I swear, if I find out you're lying, I'm going to put your name on one of those herpes watch websites and put the link up on every social networking site in existence.
some guy just walked up to the bench i was on, backflipped off of it, gave me his number and walked away....i love this city
I save people's lives for a living, but I want to ruin his marriage.
Well regardless of which drugs we choose to do tonight until four in the morning, we are having a wii bowling championship. So choose carefully.
she looked at me completely serious and said "orgasms are 15% Stronger during a hurricane" and started to take all her clothes off
Apparently, my drunken 3AM idea of safety is to send a GPS map of my location to someone 700 miles away. Seriously considering death as a viable alternative to this hangover.

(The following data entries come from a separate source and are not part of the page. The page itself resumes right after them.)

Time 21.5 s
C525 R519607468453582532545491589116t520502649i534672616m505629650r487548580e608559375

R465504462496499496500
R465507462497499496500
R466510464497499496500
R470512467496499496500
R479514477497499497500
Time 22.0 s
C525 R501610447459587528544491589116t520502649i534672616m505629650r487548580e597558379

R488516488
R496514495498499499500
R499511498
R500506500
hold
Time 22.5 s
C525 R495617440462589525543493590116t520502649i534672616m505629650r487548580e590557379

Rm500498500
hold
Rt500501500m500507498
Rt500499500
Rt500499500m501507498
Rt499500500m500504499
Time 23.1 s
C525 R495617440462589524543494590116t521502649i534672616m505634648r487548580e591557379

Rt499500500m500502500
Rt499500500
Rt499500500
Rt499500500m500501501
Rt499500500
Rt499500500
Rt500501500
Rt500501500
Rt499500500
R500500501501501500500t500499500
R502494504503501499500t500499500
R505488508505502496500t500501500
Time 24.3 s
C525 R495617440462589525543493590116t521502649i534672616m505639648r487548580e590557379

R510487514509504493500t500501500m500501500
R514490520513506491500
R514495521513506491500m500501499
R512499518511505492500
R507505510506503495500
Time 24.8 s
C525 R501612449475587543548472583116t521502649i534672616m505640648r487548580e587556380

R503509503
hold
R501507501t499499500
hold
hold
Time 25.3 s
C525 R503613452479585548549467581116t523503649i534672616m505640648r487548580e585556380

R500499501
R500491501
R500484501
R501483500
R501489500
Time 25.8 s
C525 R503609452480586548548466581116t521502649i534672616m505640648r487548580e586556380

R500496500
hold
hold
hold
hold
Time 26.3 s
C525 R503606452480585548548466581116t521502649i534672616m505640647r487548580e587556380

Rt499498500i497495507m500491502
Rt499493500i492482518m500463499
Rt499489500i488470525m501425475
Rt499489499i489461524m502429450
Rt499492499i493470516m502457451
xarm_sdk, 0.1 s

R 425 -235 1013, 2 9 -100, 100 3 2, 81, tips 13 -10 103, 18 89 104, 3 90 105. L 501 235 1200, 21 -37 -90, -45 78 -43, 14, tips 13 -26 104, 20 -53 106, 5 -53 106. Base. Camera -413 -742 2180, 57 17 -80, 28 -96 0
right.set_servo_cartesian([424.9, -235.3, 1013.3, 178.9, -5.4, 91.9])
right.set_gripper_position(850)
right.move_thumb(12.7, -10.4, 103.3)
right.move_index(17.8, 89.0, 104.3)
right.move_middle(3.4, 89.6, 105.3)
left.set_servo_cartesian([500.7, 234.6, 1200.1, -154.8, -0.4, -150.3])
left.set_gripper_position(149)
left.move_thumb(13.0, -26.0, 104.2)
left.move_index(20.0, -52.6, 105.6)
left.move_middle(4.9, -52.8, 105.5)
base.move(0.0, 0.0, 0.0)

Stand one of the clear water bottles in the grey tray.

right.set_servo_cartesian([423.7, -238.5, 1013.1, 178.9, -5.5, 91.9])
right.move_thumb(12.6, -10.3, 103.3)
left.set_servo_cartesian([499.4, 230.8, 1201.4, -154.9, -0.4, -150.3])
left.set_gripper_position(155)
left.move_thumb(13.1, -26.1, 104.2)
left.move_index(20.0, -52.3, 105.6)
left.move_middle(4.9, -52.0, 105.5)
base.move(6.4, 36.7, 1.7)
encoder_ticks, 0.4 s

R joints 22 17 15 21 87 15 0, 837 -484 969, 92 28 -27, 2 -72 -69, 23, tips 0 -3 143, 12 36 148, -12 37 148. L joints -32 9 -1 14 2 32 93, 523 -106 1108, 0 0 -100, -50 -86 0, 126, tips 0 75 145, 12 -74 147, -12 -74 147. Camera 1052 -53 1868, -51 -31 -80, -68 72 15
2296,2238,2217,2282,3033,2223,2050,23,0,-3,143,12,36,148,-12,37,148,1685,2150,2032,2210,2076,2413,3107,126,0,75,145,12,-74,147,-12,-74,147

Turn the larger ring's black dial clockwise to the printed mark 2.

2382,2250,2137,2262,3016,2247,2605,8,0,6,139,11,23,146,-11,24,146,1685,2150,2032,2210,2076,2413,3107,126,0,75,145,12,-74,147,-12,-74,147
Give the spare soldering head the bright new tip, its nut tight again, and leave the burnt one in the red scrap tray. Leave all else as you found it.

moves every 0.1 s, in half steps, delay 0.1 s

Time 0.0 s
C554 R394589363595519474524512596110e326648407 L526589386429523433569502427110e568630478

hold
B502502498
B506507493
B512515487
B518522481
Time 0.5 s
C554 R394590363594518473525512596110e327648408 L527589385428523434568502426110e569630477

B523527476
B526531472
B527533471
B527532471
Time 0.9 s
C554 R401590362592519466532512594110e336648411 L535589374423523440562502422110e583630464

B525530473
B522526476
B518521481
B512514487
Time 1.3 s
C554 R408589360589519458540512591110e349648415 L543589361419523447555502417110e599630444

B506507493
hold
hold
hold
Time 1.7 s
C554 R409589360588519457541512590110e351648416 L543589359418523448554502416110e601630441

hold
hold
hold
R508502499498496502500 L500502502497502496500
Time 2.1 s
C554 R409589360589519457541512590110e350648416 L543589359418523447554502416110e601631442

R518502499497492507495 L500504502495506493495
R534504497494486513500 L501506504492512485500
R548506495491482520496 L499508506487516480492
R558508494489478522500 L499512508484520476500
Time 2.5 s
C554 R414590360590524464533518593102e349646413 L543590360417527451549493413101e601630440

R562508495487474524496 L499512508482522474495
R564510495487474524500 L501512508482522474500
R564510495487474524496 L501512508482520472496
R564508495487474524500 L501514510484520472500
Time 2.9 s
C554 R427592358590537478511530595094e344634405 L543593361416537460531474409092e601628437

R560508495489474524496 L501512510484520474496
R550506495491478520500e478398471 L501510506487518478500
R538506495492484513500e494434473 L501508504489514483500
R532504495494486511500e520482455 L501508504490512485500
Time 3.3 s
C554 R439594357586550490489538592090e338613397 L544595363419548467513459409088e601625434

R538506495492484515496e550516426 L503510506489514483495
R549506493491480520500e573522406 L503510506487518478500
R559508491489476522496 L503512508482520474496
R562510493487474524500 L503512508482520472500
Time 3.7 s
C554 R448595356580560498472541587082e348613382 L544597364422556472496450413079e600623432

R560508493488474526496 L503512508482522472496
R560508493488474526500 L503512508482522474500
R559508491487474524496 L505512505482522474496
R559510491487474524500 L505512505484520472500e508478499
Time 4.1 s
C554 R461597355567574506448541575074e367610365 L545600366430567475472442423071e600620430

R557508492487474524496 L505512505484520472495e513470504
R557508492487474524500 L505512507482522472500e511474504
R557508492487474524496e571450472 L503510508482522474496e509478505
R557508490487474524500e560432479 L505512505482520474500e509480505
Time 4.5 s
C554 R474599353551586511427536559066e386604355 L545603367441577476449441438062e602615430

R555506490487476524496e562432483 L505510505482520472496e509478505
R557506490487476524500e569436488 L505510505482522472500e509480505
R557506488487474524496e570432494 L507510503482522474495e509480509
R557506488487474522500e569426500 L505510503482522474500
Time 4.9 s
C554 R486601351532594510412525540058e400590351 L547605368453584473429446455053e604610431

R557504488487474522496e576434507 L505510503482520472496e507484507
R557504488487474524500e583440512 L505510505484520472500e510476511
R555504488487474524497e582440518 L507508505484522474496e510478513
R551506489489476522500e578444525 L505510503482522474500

Death or Yuengling.
YOU NEED TO STOP BLOWING DUDES ON MY COUCH AT MY PARTIES
YOU NEED TO STOP PROVIDING TEQUILA AT YOUR PARTIES
Crap I still need to get you a wedding gift. I'm just gonna give you a bag full of cash, lube, and condoms. And I'll use furry handcuffs instead of ribbon to tie the gift bag handles together.
Yeah. Not my best idea. But I'm hoping for the best . And by best, I mean not jail
Would you and/or him be willing to dress up like the phantom, sing me music of the night and then bone the shit out of me? this is important.
You asked me to pick a color between pink and purple, and I said orange; you told me, "okay, that's a truth question". Then you asked if I had ever deep-throated a cupcake...I didn't even know what to say.
My life is a video game called get the drunk princess back to her castle, thank you to all that participated
Last night I made him sit on my bed and finish my burrito bowl as I chanted "brucey" over and over until he was done like they did in Matilda with the chocolate cake
whatcha doing?
lying in bed pretending to be a slug
Need ride home. Girls. Stolen keg. Rolling down streets. Horny girls. No condoms. Rescue needed. girls and beer in exchange for rescue and bacon?
I. Hate. You. Where are you, are said girls cute, and how did you know I bought bacon? And how does this always happen to you?